On July 30, 2018, the final draft of the National Register of Citizens (NRC) was announced – minus the names of 40 lakh people in Assam. The rationale for implementing this lengthy process to list ‘citizens’ was to identify Bangladeshi migrants who reportedly compromise India’s national security and amplify land and identity politics in Assam. Although this effort was invariably cast in a language of law, security and order, my research in the region suggests that such policies have precisely the opposite effect. By imposing a narrow nationalist register, the NRC has merely highlighted the impossibility of discerning who belongs where. The NRC neglects Assam’s complex geographies, as well as the arduous histories of both Bangladesh and India.

I first travelled to Assam in 2007 on dissertation fieldwork, seeking to explore the life-worlds of undocumented Bangladeshi labourers. My Assamese friends in Guwahati suggested that lower Assam’s border char (seasonal inland) areas may be a good location for fieldwork. In these shifting territories, the mighty Brahmaputra’s waters created and recreated land; the river and its numerous tributaries also made these locations thriving centres of trans-border business. There, I encountered indignant Assamese farmers rather than Bangladeshis. At the slightest mention of Bangladesh, senior householders retrieved their property and identity documents out of old tin trunks. Insisting that they have tilled Assam’s land for generations, they angrily waved these documents.

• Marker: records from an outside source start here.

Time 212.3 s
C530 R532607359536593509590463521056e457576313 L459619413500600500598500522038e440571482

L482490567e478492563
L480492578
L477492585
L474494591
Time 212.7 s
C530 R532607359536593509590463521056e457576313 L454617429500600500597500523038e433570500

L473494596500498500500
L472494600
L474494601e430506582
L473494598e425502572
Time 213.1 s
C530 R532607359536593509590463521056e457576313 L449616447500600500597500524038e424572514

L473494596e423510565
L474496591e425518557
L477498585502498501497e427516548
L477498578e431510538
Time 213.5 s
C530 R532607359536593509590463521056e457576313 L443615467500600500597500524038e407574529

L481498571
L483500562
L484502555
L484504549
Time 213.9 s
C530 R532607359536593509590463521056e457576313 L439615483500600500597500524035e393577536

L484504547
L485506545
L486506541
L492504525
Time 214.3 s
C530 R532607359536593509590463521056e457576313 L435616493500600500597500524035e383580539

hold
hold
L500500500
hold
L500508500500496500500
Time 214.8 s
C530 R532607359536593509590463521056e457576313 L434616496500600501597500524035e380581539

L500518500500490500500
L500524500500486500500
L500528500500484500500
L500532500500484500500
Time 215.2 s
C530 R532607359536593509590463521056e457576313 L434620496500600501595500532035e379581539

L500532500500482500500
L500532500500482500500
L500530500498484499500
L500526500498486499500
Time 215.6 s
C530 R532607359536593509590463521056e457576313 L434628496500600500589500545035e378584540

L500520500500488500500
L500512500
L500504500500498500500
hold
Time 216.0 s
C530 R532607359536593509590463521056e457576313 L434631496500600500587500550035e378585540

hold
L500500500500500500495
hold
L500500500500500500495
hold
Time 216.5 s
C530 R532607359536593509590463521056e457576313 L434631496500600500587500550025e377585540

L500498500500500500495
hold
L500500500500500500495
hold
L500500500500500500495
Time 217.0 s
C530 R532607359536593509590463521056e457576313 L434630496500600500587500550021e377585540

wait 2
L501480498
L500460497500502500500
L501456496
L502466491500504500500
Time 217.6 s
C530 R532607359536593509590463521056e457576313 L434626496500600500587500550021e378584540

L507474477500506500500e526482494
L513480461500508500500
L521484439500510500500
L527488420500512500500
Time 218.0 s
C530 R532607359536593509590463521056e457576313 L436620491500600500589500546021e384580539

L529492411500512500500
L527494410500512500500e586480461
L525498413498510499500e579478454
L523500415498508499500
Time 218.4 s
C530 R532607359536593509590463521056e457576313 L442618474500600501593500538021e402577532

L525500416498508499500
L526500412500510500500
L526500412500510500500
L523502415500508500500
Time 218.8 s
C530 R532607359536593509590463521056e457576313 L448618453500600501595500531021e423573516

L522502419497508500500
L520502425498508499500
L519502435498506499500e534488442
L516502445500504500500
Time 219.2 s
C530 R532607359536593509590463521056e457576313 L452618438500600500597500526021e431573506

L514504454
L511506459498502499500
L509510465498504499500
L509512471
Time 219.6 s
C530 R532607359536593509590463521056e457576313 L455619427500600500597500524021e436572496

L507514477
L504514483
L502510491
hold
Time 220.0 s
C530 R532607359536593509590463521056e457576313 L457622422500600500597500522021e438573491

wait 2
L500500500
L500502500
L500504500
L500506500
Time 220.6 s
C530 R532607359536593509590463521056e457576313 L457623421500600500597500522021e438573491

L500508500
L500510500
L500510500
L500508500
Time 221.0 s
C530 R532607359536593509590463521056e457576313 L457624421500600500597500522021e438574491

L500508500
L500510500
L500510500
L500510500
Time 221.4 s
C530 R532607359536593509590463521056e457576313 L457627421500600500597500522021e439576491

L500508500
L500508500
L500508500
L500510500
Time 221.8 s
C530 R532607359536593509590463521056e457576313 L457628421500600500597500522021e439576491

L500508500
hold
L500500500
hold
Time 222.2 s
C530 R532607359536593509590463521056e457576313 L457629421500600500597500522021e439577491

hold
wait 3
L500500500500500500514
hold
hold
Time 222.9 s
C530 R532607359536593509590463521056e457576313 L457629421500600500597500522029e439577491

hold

I sat in during two Foreigners Tribunal hearings in Assam. Assam’s specially constituted border police – who identified people as ‘suspected Bangladeshis’ – channelled Hindus and Muslims, rich and poor into nondescript buildings that housed the tribunals. Those summoned held that the police had not interrogated them or visited their houses. Others claimed that jealous neighbours had unjustly framed them. Some insisted that their own family members who intended to deprive them of land inheritance used these tribunals to serve their agenda. Yet, others said that even after the tribunals had reinstated their Indian citizenship, neighbours continued to suspect their credentials.

Police officials casually mentioned “push-back check-points”, from where Indian troops physically pushed unauthorised Bangladeshis out of Assam. “Push-backs” were routine statecraft. When Bangladeshi border guards did not push people back into Assam, they invariably returned on their own.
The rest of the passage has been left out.